With regular and excessive use of migraine medication, a steady increase in dosage can occur. Since discontinuing triptans and/or painkillers after prolonged use leads to withdrawal headaches, a feedback mechanism develops, creating an ever-increasing need for medication. Continued use of migraine medication leads to temporary relief in the short term. The problem is exacerbated by the use of combination drugs or multiple medications. This is particularly true when combined with phenobarbital, benzodiazepines, and other substances that act on the central nervous system.
Because of this risk, both the administration of combination drugs and the indiscriminate use of multiple medications simultaneously should be avoided. Patients should be specifically informed about the risk of medication-overuse headache. To minimize the likelihood of developing medication-induced chronic headache, a time limit should be observed when taking migraine medication, as dictated by the 10-20 rule. Due to its crucial importance, this rule is reiterated here.

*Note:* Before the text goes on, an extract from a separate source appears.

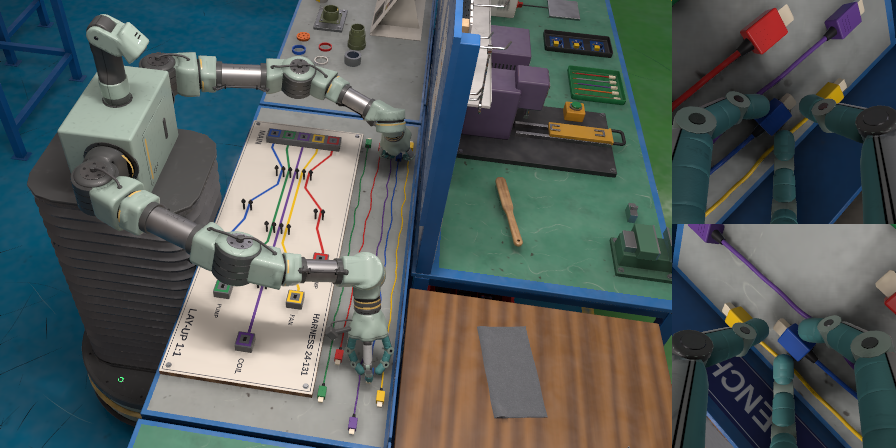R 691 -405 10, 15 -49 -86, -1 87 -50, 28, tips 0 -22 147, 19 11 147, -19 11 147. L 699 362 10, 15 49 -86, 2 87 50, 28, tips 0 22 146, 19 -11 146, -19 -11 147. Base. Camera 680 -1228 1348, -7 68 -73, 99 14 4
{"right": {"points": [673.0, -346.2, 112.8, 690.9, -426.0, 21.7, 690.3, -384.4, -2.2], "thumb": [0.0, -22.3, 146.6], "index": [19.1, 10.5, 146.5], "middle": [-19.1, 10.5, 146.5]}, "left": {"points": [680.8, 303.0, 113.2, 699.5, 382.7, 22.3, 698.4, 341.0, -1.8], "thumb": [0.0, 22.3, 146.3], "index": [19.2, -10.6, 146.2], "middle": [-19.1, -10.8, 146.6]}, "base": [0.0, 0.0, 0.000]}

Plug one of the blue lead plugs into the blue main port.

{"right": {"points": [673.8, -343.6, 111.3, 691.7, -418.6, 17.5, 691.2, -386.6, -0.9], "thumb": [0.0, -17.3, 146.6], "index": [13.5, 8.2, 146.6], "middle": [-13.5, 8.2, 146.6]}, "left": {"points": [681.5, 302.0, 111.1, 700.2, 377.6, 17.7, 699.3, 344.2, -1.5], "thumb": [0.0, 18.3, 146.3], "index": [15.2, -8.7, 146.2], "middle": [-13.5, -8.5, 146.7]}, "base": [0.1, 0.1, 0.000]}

The “10-20 rule” against medication overuse headache
Painkillers and specific migraine medications, such as triptans, should be used for a maximum of 10 days per month. At least 20 out of 30 days should therefore be free of their use. This rule does not count the number of tablets taken on those 10 days, but only the day itself, regardless of the amount taken. This also means: It's better to treat properly once than to treat only a little bit frequently!
Combination painkillers should be completely avoided. In various dialysis centers, between 1 and 32% of treated patients have engaged in painkiller overuse, which is considered a cause of their dialysis-dependent kidney disease. Analysis of the medical histories of affected patients reveals that caffeine in combination with a painkiller is by far the most frequent cause. Other substances commonly used in headache therapy follow with relatively equal frequency.